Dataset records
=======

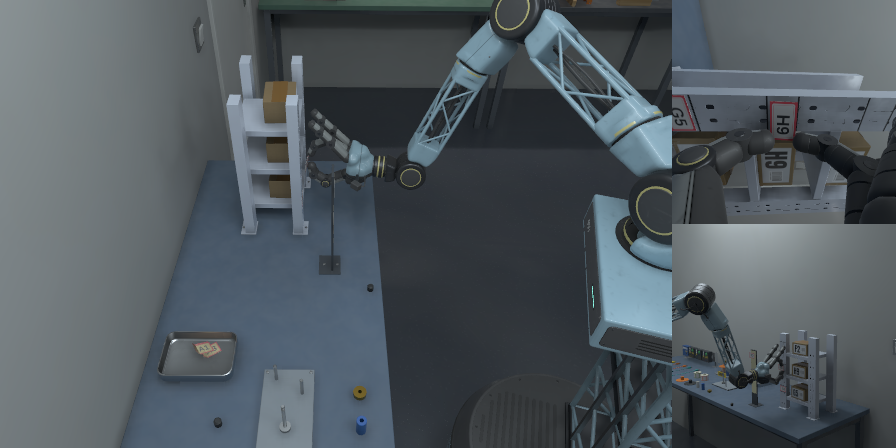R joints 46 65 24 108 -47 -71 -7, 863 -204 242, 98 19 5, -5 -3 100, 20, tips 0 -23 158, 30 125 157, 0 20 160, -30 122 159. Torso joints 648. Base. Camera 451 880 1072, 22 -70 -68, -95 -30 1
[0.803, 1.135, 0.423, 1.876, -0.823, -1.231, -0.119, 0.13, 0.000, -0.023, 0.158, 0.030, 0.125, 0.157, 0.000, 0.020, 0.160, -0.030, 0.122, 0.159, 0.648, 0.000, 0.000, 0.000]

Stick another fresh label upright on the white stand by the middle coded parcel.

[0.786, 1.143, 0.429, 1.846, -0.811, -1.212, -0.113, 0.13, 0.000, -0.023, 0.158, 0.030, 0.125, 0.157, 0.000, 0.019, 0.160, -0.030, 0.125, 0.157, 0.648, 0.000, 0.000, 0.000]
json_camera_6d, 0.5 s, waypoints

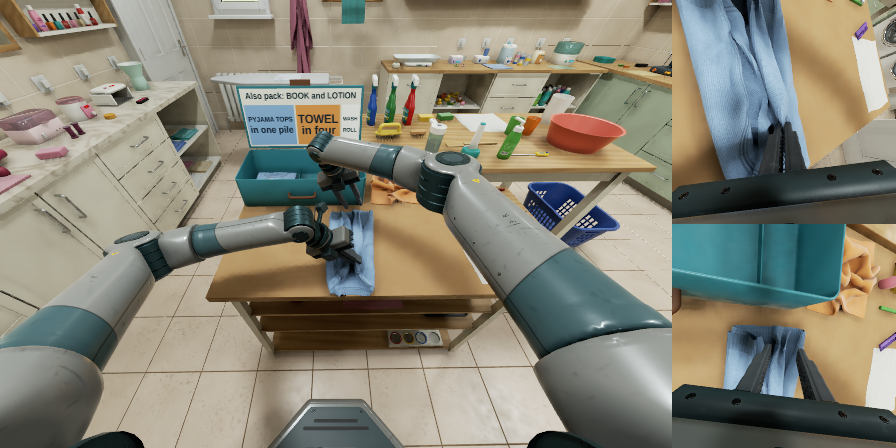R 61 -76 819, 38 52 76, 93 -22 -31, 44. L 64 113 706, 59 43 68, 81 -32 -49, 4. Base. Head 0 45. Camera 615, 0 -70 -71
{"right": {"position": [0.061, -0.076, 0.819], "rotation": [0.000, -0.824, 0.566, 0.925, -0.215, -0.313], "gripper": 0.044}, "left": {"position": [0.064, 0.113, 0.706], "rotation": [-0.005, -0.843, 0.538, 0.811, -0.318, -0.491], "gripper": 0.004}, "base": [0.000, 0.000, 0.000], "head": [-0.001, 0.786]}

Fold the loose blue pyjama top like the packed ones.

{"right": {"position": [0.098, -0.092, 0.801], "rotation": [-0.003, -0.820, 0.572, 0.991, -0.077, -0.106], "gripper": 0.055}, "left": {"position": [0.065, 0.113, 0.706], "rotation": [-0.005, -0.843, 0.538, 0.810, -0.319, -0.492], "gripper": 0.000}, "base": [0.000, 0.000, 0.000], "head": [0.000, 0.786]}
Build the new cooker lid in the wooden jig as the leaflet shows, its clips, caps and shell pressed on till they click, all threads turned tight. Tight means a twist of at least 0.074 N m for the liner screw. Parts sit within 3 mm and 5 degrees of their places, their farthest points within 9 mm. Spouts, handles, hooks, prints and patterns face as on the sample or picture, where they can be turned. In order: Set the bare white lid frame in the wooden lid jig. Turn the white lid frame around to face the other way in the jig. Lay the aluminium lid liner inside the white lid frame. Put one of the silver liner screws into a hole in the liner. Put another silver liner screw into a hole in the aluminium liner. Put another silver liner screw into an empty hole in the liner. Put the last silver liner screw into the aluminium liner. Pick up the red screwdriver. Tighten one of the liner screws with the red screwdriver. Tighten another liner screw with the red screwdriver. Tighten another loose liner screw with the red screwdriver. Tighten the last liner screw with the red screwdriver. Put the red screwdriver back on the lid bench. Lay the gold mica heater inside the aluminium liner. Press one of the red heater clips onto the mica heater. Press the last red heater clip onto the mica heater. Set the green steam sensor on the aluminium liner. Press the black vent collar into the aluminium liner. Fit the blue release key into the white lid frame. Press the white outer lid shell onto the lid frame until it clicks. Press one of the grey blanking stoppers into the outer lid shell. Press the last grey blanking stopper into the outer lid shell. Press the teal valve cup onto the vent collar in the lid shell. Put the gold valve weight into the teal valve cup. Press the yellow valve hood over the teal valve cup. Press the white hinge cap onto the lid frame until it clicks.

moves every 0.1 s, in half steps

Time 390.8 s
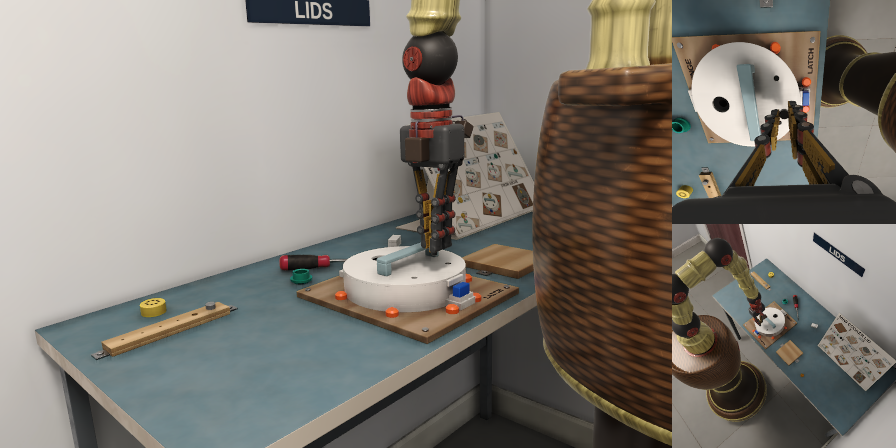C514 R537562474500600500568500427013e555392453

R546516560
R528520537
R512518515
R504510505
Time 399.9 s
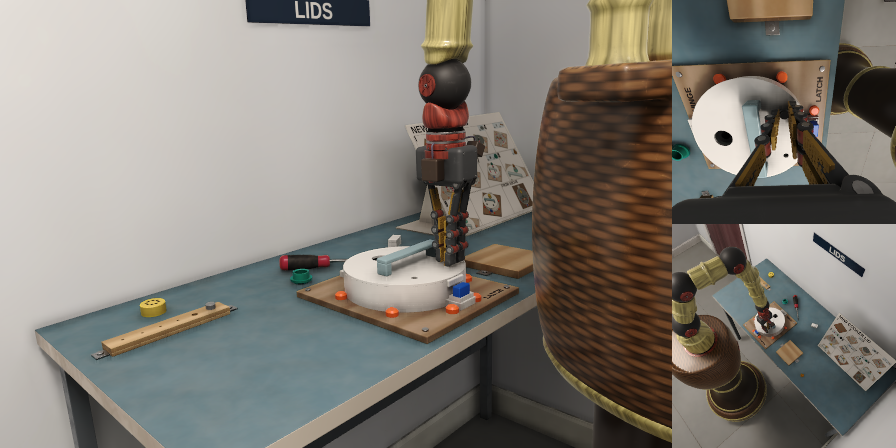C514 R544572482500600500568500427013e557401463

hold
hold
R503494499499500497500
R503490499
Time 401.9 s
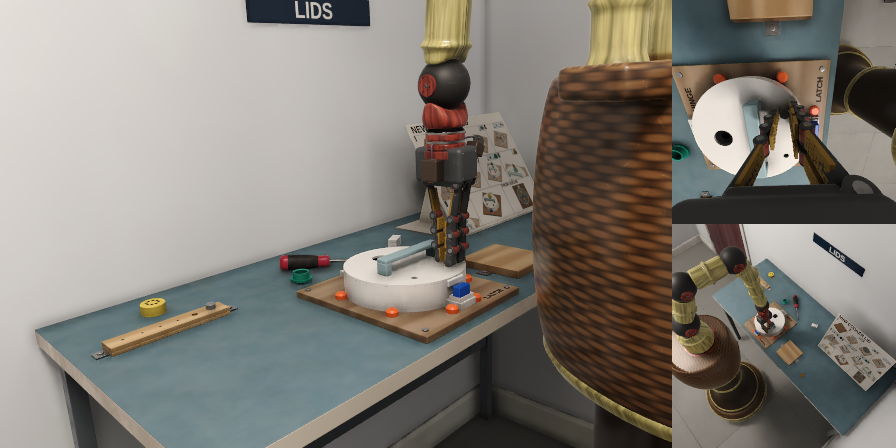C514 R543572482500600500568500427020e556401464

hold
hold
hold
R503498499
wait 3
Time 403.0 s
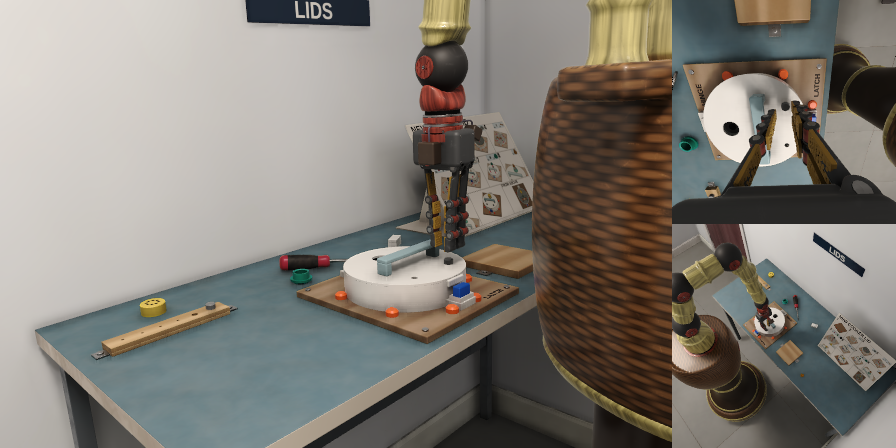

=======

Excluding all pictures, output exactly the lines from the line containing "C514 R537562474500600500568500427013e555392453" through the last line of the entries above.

C514 R537562474500600500568500427013e555392453

R546516560
R528520537
R512518515
R504510505
Time 399.9 s
C514 R544572482500600500568500427013e557401463

hold
hold
R503494499499500497500
R503490499
Time 401.9 s
C514 R543572482500600500568500427020e556401464

hold
hold
hold
R503498499
wait 3
Time 403.0 s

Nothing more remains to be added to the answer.